Though it must be noted that this criterion doesn’t claim that after 40 mathematicians are not productive (example: Yitang Zhang).  So I wanted to write a bit about the under 40 leading number theorists which I am aware of (in order of decreasing age):

• Sophie Morel: The area of mathematics in which Morel has already made contributions is called the Langlands program, initiated by Robert Langlands. Langlands brought together two fields, number theory and representation theory.
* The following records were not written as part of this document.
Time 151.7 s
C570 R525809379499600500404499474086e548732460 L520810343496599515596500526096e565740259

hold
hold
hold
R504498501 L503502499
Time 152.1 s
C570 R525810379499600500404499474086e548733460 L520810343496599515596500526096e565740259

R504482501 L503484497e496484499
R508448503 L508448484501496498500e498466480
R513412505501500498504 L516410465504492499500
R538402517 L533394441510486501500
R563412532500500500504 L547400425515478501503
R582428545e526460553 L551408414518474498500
Morel has made significant advances in building that bridge. “It’s an extremely exciting area of mathematics,” Gross says, “and it requires a vast background of knowledge because you have to know both subjects plus algebraic geometry.” [source]
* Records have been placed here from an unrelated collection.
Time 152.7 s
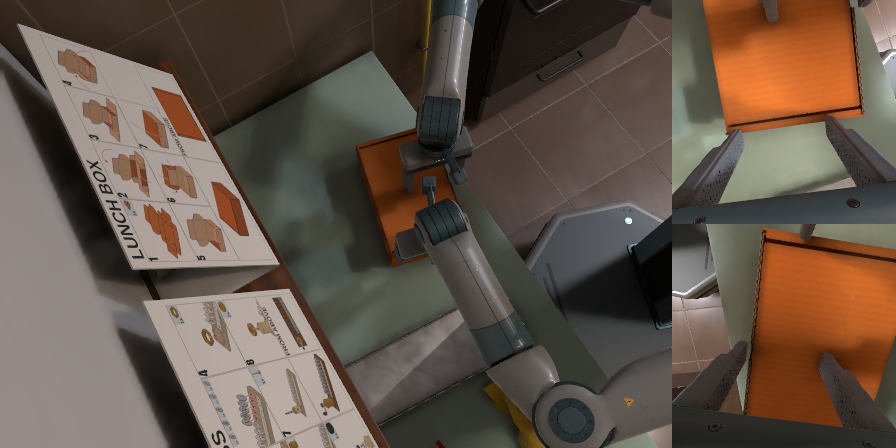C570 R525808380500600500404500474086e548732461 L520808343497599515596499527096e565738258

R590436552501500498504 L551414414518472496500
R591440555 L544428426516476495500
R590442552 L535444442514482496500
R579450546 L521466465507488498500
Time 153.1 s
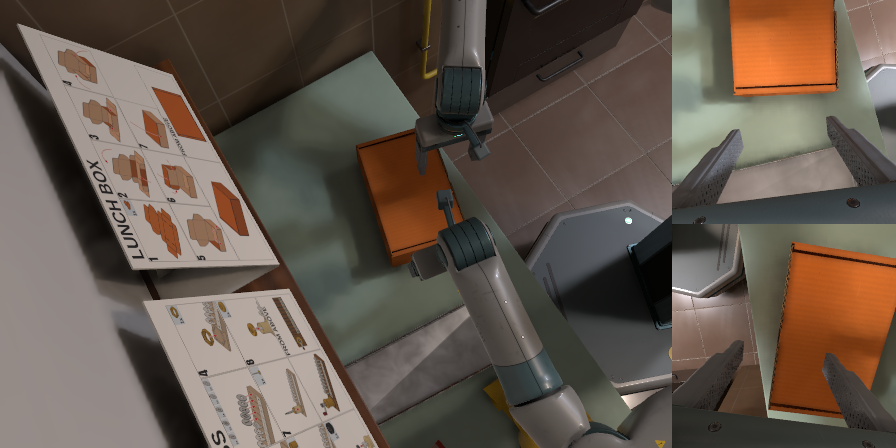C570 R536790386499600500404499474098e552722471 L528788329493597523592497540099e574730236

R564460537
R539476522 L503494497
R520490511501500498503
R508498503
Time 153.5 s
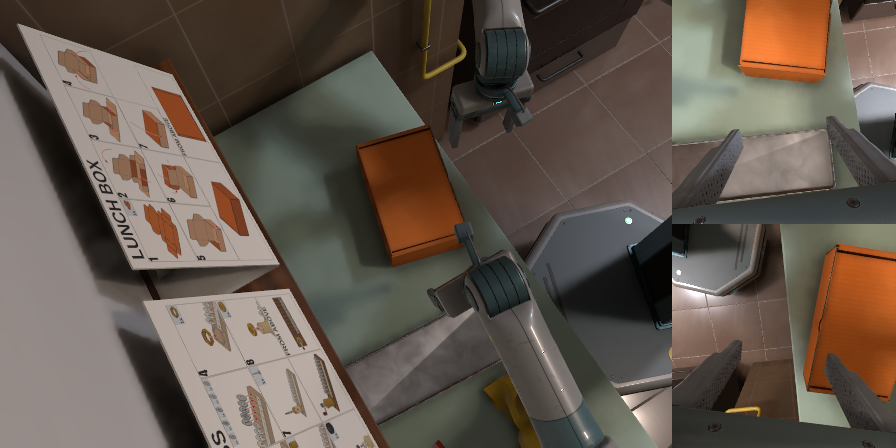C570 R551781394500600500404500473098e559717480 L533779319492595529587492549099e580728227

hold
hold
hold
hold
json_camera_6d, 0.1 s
• Melanie Wood: Profiled at age 17 as “The Girl Who Loved Math” by Discover magazine, Wood has a prodigious list of successes. The main focus of her research is in number theory and algebraic geometry, but it also involves work in probability, additive combinatorics, random groups, and algebraic topology.  [source1, source2]
• James Maynard:  James is primarily interested in classical number theory, in particular, the distribution of prime numbers. His research focuses on using tools from analytic number theory, particularly sieve methods, to study primes.  He has established the sensational result that the gap between two consecutive primes is no more than 600 infinitely often. [source1, source2]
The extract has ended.